Cómo detectar el mal estado de un cosmético

Además de las indicaciones del propio producto, el aspecto de una crema es determinante para saber si se encuenta en óptimas condiciones. A priori no podemos afirmar que unos productos tengan una vida útil menor que otros. Todo ello dependerá, principalmente, de la formulación. “Cuanto más natural sea la marca menos conservantes llevará y, en consecuencia, el tiempo de uso una vez abierto se reduce. En segundo lugar, hay que tener en cuenta el color, el aroma y el tacto. Es decir, si tiene grumos, si se ha amarilleado, oxidaciones, enranciamientos… Si el producto es oleoso esto se detecta con facilidad, porque, con la rotura de emulsiones, se separan las fases y aparece un sobrenadante, que se traduce en líquido sobre el producto”, relata Bernat.

El farmacéutico aconseja no escatimar con los protectores solares. “Yo los renovaría cada año, aunque no estén abiertos. No cuestan tanto, y los rayos UVA y UVB cada vez son más perjudiciales. El sol, aunque es necesario y aporta vitamina D, es el principal causante del envejecimiento.
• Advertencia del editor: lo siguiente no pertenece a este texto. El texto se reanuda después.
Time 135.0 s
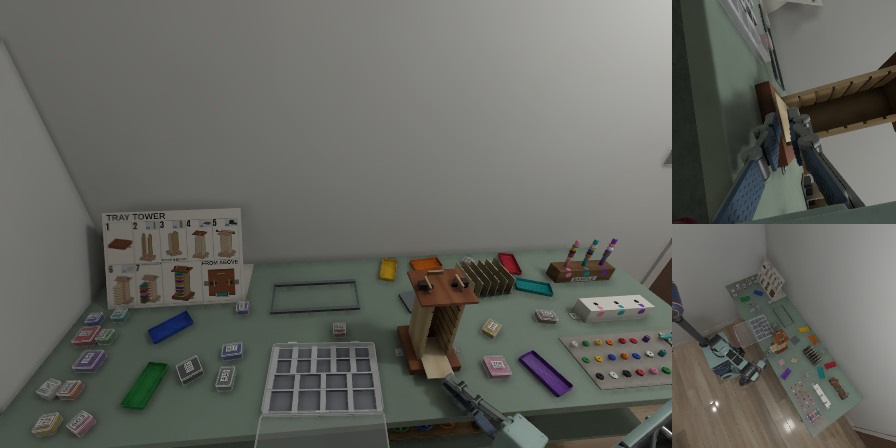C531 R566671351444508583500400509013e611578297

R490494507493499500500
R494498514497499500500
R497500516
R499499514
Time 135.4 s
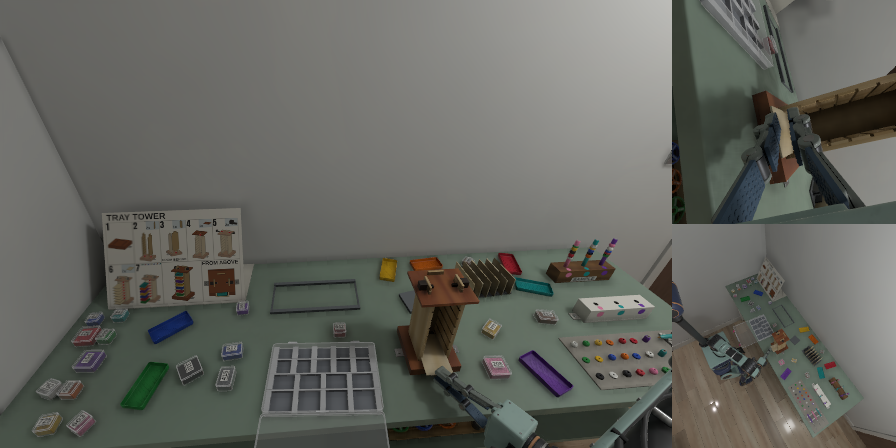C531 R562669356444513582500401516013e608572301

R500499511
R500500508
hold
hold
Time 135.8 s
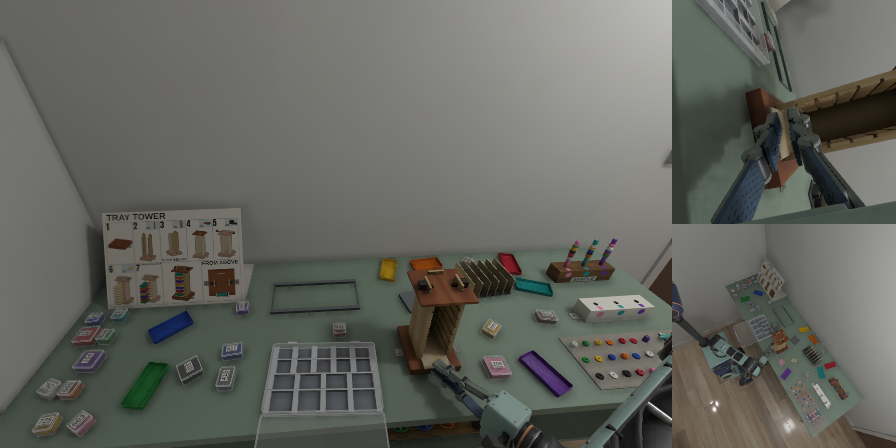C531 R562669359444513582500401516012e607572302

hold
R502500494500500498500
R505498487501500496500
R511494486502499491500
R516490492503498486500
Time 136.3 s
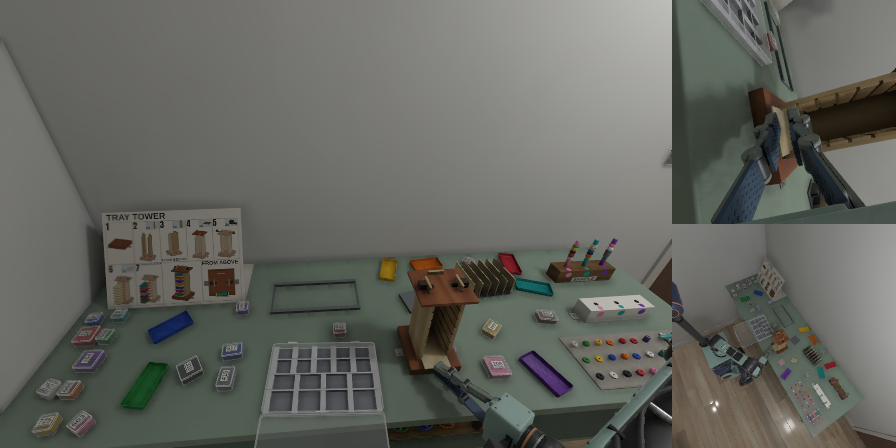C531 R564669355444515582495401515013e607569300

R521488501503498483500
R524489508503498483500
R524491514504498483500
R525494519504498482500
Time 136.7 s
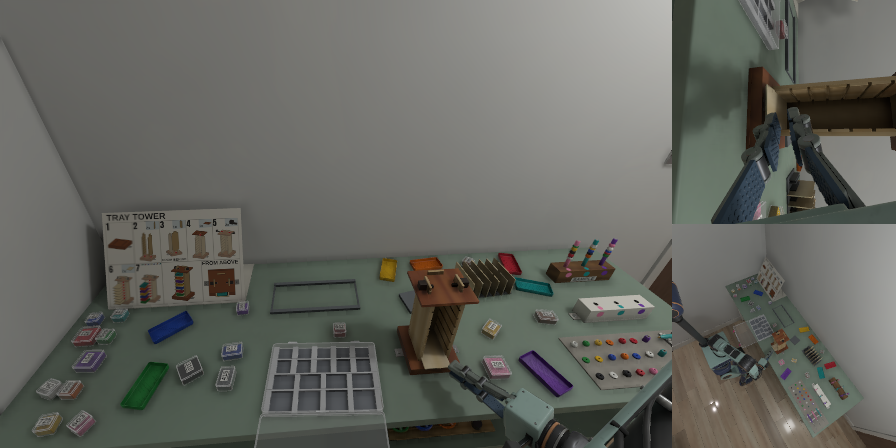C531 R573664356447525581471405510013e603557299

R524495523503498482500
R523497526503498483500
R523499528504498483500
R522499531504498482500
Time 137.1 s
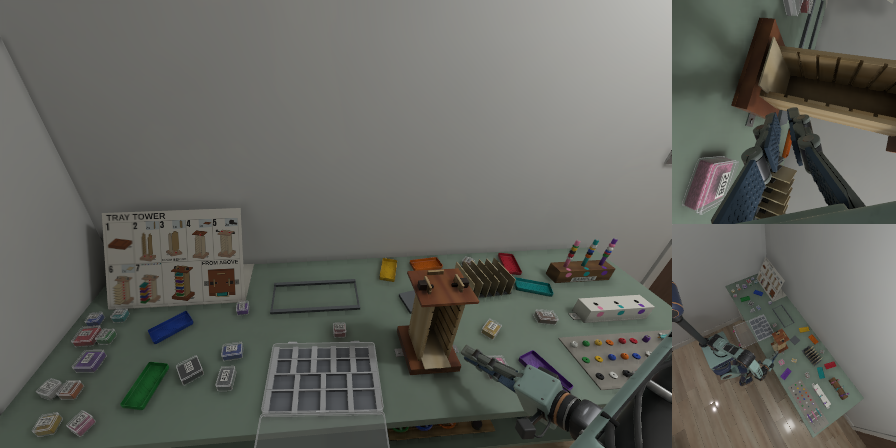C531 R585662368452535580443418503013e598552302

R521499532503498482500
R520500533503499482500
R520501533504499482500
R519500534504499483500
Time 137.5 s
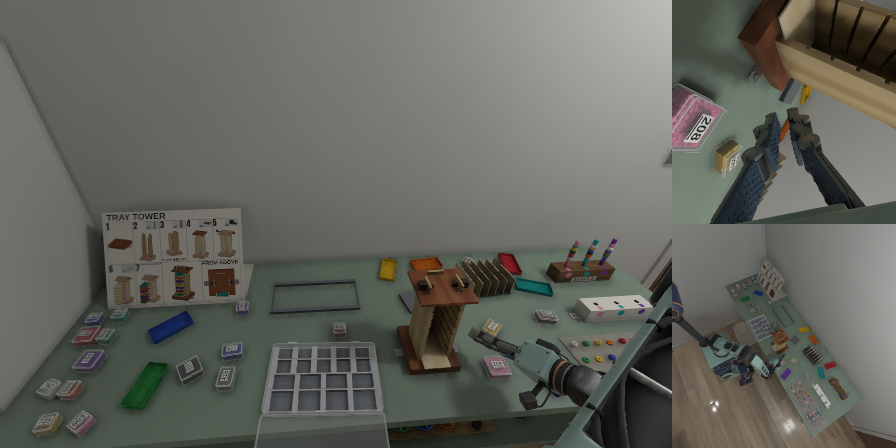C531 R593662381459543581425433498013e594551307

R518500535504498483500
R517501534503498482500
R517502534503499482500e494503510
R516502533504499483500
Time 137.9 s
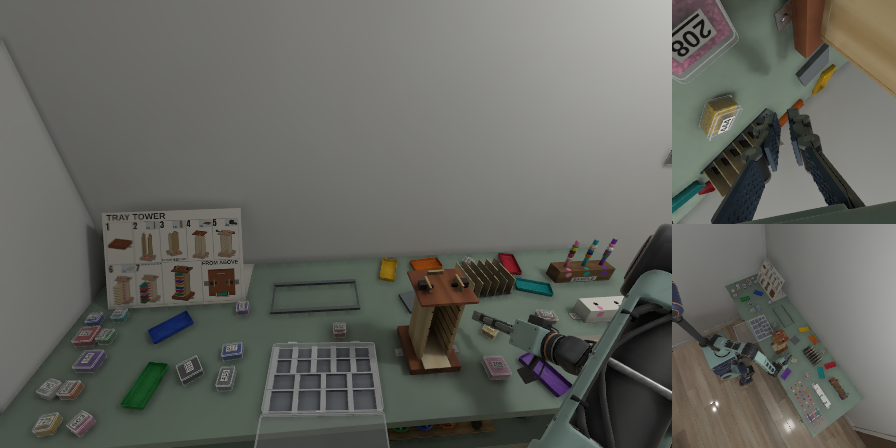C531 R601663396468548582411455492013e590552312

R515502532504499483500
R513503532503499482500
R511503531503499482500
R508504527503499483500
No tiene por qué pasar nada pero, por seguridad, no merece la pena arriesgarse, que son las cremas más importantes”. E insiste en utilizarlo en rostro tanto en verano como en invierno antes de salir a la calle.

Además de los solares, hay otro producto que este profesional desaconseja aplicar una vez pasada la fecha de consumo recomendado: los contornos de ojos.“Este tratamiento se aplica en una zona muy delicada, donde la piel es mucho más fina y puede reaccionar con facilidad, al ser muy sensible”.

Respecto a la conservación, Bernat recomienda tener los tratamientos como el botiquín: “Conservados en un lugar fresco y seco, donde no incida la luz directa.Nosotros, en la farmacia, tenemos esto en cuenta hasta a la hora de crear los escaparates. Siempre que exponemos un producto luego no lo vendemos, o tratamos de colocar sólo la caja”.

La vida útil de un lápiz de ojos o unos polvos compactos es superior a una crema o emulsión, pues la formulación de éstas es menos estable. “Con el paso del tiempo, puede producirse pérdida del perfume, alteración del color, pérdida de transparencia, etc. Estos efectos no son dañinos ni suponen riesgos para el consumidor, pero puede ocurrir que, si el producto no se conserva en las condiciones indicadas por el fabricante, existan alteraciones del pH que provocarán irritación o contaminación bacteriana, en cuyo caso existe riesgo de infección”, concluye Inmaculada Vivó.